Chapter 949 Buffett's Calculation
Chapter 949 Buffett’s plan
Author: Khurav
Chapter 949 Buffett’s plan
Generous, quite generous!
When Carter walked from Fidelity Investments to the street, he felt like he was a little floating!
Even in a large investment bank like Fidelity Investments, this is the first time I have seen someone borrowing such a large amount of stocks at once! Unfortunately, this person meets all standards in terms of margin and credit qualifications!
Even if you give up some interest, this vote is still a big profit for Fidelity!
In half a year, 3.6% interest. In other words, this is a stable income of more than 300 million based on current value. The moment the contract was signed, Peter Lynch's pain disappeared!
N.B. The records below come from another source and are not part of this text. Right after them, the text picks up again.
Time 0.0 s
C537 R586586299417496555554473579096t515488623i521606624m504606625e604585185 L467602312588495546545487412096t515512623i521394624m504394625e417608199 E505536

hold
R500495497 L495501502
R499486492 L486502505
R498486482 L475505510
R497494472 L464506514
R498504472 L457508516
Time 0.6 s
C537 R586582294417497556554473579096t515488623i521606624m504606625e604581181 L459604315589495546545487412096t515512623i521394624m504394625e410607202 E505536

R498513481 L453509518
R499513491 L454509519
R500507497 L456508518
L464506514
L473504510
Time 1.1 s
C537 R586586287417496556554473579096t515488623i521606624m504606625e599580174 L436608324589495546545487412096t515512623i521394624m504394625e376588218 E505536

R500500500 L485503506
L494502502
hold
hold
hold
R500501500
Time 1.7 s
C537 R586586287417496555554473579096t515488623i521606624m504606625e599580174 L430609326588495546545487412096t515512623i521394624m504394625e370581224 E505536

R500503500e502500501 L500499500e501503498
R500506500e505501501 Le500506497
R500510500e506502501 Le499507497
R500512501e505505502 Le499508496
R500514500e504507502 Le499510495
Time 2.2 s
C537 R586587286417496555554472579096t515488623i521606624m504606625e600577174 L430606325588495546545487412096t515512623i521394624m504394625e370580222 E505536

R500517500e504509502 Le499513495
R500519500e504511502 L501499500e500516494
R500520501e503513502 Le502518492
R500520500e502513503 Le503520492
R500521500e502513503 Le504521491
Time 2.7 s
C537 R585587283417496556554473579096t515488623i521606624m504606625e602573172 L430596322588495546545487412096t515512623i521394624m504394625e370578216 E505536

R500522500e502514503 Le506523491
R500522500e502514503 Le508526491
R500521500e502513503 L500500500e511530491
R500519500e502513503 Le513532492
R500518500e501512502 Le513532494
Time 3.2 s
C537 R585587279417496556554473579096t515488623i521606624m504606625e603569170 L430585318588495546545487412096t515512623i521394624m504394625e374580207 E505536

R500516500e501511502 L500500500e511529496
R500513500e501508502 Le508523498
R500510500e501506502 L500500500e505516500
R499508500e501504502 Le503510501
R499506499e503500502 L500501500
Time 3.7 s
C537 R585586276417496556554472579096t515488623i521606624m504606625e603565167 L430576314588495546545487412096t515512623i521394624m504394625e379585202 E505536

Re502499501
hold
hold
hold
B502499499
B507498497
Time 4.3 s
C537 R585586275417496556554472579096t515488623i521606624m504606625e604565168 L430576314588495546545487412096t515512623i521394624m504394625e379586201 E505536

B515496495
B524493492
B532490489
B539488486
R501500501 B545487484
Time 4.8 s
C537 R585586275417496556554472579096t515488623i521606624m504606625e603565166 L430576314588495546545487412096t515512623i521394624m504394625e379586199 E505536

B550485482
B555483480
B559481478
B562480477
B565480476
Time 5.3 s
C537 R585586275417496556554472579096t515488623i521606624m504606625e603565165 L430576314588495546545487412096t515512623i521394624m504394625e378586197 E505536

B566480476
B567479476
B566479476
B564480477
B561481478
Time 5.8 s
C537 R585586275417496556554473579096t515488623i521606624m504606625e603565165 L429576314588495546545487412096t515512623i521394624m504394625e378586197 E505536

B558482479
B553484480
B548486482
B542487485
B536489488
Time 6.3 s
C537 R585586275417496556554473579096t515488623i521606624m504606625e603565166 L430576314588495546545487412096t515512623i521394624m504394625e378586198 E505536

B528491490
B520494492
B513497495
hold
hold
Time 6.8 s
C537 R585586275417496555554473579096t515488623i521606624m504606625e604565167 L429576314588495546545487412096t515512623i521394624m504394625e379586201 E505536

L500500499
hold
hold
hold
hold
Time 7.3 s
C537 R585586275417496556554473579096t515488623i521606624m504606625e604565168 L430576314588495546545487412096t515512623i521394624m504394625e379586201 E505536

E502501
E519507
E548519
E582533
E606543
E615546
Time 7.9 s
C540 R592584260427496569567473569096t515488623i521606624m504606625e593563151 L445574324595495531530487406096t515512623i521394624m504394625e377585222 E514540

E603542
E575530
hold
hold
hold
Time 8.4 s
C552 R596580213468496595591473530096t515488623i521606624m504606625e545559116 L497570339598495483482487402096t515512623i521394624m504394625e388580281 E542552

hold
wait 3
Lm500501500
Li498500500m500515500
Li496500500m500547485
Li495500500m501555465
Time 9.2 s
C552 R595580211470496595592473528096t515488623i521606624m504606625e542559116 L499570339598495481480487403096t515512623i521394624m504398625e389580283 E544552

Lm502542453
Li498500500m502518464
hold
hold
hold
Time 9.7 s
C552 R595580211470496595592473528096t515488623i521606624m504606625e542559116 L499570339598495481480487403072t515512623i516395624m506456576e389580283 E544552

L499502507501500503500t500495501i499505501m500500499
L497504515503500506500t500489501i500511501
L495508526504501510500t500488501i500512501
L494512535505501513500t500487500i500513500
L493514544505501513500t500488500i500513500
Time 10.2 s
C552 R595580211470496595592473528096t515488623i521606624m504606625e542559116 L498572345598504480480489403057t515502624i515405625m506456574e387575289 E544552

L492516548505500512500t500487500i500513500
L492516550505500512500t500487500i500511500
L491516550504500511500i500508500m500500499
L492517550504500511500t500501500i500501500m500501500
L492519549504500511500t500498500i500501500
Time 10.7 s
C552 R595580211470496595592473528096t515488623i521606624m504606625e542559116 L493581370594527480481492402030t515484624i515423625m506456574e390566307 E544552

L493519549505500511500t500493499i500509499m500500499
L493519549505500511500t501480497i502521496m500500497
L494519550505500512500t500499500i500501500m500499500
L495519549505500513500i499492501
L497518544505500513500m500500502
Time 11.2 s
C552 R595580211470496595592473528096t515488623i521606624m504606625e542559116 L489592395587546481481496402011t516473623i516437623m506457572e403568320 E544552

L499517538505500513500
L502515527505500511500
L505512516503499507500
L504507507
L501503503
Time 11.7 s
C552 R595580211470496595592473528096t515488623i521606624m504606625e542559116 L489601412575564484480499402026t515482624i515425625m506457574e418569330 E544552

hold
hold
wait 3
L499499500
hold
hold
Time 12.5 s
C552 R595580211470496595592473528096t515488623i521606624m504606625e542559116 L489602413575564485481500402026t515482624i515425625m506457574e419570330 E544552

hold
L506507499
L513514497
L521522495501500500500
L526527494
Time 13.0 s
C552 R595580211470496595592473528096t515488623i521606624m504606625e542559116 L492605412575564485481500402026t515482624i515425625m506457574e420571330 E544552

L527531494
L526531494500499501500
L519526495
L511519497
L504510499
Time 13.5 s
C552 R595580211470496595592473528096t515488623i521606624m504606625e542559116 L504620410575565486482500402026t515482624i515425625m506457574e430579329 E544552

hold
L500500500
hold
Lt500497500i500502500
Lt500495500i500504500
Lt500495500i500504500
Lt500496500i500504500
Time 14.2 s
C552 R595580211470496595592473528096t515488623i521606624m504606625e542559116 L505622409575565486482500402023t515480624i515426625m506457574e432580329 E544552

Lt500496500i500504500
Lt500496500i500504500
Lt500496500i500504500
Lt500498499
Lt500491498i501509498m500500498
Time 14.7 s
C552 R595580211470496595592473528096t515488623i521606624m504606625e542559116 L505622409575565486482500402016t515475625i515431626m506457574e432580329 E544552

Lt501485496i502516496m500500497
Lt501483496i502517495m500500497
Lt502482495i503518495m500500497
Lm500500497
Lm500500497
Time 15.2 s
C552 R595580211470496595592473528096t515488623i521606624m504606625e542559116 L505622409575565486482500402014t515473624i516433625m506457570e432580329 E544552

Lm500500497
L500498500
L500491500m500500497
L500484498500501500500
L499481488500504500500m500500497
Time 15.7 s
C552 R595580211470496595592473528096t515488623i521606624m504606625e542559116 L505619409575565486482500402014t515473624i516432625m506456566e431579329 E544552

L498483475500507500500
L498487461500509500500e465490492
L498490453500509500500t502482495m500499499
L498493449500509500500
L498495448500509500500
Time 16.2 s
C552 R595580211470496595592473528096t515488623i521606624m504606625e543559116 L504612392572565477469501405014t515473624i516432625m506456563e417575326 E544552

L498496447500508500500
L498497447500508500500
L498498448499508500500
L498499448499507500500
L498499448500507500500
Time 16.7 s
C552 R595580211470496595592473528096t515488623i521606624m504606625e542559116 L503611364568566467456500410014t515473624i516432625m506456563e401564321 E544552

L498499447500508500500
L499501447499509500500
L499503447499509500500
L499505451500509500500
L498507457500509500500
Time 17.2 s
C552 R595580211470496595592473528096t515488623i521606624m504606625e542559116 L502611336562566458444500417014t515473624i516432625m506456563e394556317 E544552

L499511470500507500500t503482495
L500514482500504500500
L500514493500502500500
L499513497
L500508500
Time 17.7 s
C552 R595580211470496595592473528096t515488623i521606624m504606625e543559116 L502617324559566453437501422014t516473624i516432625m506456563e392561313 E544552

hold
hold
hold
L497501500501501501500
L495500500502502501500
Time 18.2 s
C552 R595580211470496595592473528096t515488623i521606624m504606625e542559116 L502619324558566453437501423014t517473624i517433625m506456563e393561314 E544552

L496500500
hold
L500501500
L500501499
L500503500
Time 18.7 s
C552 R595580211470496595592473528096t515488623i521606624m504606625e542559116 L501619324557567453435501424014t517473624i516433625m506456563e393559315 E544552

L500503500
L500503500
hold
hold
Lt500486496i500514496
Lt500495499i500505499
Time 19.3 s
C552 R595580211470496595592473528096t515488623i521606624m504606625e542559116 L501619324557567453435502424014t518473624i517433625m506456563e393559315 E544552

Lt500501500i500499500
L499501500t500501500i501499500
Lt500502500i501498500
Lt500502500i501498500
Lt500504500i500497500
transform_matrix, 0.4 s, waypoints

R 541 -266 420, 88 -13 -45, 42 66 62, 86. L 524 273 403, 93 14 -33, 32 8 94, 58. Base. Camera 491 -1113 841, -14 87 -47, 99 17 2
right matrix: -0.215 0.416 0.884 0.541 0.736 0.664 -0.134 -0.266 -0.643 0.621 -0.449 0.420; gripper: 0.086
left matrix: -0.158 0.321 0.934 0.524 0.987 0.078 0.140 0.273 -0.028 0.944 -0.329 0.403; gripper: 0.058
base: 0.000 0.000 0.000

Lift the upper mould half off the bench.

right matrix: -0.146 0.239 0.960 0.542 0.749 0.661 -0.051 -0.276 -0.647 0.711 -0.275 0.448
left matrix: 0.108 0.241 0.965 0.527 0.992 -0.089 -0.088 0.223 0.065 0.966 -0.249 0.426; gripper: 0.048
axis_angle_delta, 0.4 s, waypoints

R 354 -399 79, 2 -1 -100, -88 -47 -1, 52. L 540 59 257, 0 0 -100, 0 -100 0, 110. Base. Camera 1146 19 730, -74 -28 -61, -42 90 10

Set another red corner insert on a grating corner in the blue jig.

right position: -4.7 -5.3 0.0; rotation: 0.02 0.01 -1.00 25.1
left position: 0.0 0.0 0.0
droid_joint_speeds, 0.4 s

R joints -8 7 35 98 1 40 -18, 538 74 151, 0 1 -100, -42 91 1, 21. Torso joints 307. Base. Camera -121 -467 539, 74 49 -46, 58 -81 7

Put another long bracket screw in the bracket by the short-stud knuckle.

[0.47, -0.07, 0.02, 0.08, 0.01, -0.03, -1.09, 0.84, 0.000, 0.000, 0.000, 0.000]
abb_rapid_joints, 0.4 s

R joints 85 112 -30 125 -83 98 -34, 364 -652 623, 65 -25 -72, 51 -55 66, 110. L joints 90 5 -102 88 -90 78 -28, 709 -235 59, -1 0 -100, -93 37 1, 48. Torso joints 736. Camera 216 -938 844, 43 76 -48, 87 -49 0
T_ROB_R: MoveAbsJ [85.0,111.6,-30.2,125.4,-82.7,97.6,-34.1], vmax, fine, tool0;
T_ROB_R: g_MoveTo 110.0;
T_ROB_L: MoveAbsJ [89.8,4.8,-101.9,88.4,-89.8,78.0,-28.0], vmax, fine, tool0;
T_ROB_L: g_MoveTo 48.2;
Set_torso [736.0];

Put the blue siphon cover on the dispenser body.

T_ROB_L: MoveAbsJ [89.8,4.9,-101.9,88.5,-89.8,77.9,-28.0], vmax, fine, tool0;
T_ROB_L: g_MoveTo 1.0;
The moment the stock is lent, it means that, if nothing unexpected happens, in the next six months, he only needs to pay attention to the rise and fall of the stock, promptly notify Carter of the margin call, and handle the situation according to the instructions given by Carter.
This batch of stocks is enough!
Work suddenly became easier!
He no longer needs to go to the market laboriously, like buying lottery tickets, to look for companies whose value may be relatively stable, and then conduct strenuous research and so on.
Relaxed, Peter Lynch sent Carter out the door all the way. Similarly, this is also a good value hedging model for Fidelity Investments, and it is even possible for Carter to lend such a large amount of securities at one time.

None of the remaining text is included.